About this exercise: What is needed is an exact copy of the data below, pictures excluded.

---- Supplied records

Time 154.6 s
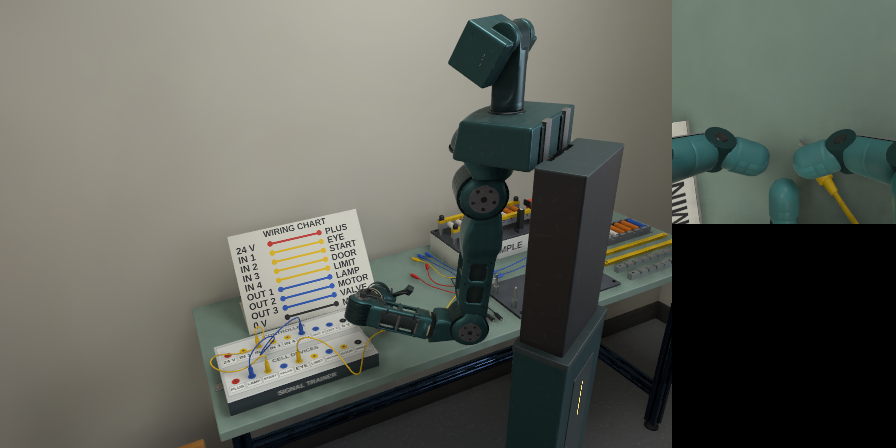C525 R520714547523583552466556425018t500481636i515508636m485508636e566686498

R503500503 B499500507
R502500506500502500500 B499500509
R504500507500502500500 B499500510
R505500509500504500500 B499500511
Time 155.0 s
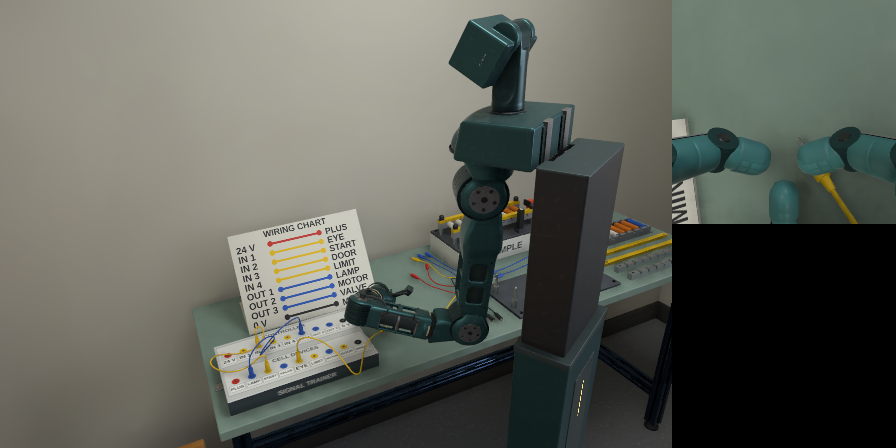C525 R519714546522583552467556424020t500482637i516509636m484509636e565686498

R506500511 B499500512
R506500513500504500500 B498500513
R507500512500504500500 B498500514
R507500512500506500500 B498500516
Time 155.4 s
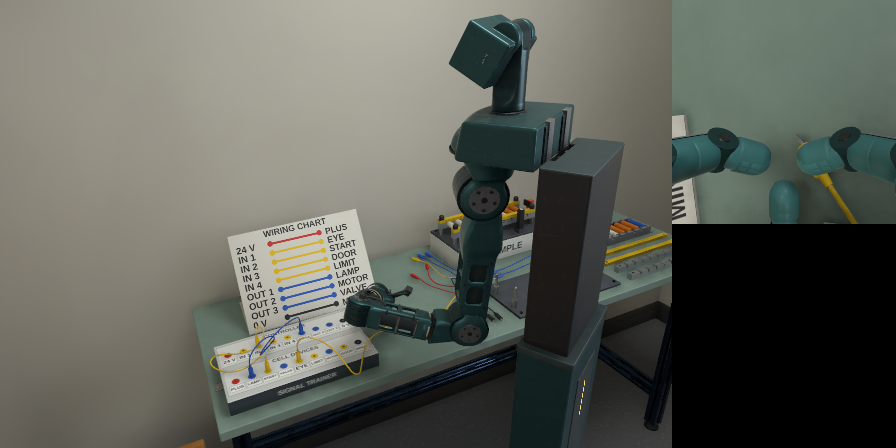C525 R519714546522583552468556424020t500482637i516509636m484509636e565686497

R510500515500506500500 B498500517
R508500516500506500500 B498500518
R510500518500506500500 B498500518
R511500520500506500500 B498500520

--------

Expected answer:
Time 154.6 s
C525 R520714547523583552466556425018t500481636i515508636m485508636e566686498

R503500503 B499500507
R502500506500502500500 B499500509
R504500507500502500500 B499500510
R505500509500504500500 B499500511
Time 155.0 s
C525 R519714546522583552467556424020t500482637i516509636m484509636e565686498

R506500511 B499500512
R506500513500504500500 B498500513
R507500512500504500500 B498500514
R507500512500506500500 B498500516
Time 155.4 s
C525 R519714546522583552468556424020t500482637i516509636m484509636e565686497

R510500515500506500500 B498500517
R508500516500506500500 B498500518
R510500518500506500500 B498500518
R511500520500506500500 B498500520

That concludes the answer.